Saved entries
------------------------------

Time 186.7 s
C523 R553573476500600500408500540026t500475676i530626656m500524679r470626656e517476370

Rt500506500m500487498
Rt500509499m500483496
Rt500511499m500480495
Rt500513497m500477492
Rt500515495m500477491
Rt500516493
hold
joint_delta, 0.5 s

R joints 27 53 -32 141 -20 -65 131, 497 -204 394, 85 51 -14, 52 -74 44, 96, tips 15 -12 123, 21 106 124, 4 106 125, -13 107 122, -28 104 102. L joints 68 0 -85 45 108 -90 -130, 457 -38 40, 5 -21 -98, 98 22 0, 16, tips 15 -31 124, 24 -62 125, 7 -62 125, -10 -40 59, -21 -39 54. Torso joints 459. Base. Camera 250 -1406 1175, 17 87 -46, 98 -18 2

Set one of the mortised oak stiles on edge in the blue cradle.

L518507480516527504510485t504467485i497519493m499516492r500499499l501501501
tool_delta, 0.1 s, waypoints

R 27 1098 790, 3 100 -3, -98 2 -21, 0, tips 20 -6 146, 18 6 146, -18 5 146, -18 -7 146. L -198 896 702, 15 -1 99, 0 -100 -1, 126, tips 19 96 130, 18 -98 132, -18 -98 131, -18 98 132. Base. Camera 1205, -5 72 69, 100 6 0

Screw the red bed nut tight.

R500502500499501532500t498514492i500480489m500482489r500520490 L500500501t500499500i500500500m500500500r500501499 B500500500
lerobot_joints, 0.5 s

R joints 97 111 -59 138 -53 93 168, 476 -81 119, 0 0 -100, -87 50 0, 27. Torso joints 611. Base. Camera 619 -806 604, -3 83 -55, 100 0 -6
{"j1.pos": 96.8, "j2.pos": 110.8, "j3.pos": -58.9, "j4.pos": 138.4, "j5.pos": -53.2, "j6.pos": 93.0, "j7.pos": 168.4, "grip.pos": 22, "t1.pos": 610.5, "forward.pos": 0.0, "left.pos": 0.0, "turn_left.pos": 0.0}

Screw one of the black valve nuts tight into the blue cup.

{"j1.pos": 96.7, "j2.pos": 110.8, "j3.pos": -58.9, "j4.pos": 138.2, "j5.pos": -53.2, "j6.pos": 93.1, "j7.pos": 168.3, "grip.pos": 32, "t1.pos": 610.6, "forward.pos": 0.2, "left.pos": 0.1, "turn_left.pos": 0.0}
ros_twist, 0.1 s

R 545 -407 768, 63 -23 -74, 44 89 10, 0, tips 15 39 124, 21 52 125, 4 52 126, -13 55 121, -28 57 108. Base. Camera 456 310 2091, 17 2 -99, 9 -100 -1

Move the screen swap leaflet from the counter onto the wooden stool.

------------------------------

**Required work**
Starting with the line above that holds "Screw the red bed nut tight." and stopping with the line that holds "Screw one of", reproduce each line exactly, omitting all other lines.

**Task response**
Screw the red bed nut tight.

R500502500499501532500t498514492i500480489m500482489r500520490 L500500501t500499500i500500500m500500500r500501499 B500500500
lerobot_joints, 0.5 s

R joints 97 111 -59 138 -53 93 168, 476 -81 119, 0 0 -100, -87 50 0, 27. Torso joints 611. Base. Camera 619 -806 604, -3 83 -55, 100 0 -6
{"j1.pos": 96.8, "j2.pos": 110.8, "j3.pos": -58.9, "j4.pos": 138.4, "j5.pos": -53.2, "j6.pos": 93.0, "j7.pos": 168.4, "grip.pos": 22, "t1.pos": 610.5, "forward.pos": 0.0, "left.pos": 0.0, "turn_left.pos": 0.0}

Screw one of the black valve nuts tight into the blue cup.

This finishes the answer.